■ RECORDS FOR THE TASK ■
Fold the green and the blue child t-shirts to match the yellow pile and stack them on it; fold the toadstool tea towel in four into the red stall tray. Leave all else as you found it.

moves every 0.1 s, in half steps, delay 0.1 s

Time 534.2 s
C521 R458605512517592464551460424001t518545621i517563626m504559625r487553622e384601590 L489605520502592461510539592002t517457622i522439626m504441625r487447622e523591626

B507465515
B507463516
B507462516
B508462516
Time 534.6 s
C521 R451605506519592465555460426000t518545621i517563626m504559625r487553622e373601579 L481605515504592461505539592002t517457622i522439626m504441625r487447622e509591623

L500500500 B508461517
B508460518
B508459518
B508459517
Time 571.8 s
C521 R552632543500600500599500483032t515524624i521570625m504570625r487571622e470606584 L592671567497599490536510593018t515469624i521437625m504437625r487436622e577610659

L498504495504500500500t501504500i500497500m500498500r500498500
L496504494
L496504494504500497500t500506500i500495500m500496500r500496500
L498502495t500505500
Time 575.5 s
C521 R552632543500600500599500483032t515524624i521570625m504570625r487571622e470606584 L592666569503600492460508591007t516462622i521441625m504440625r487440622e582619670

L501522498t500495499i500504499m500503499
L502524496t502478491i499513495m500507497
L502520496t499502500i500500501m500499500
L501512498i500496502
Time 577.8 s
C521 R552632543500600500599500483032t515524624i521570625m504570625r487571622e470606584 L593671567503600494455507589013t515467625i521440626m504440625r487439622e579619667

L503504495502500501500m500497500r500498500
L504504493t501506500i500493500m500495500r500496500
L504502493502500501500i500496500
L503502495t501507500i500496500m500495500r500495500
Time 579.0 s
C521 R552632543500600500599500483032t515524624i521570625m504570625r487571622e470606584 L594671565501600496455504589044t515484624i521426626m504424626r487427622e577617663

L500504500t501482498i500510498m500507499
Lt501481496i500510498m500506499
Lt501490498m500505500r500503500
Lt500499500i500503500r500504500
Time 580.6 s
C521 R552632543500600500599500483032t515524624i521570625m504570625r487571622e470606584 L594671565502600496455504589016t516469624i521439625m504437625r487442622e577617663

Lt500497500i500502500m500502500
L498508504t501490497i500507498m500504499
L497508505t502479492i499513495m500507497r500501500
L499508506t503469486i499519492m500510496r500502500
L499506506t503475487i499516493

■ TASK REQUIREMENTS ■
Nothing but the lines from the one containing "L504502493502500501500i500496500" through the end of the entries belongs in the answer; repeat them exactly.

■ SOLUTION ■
L504502493502500501500i500496500
L503502495t501507500i500496500m500495500r500495500
Time 579.0 s
C521 R552632543500600500599500483032t515524624i521570625m504570625r487571622e470606584 L594671565501600496455504589044t515484624i521426626m504424626r487427622e577617663

L500504500t501482498i500510498m500507499
Lt501481496i500510498m500506499
Lt501490498m500505500r500503500
Lt500499500i500503500r500504500
Time 580.6 s
C521 R552632543500600500599500483032t515524624i521570625m504570625r487571622e470606584 L594671565502600496455504589016t516469624i521439625m504437625r487442622e577617663

Lt500497500i500502500m500502500
L498508504t501490497i500507498m500504499
L497508505t502479492i499513495m500507497r500501500
L499508506t503469486i499519492m500510496r500502500
L499506506t503475487i499516493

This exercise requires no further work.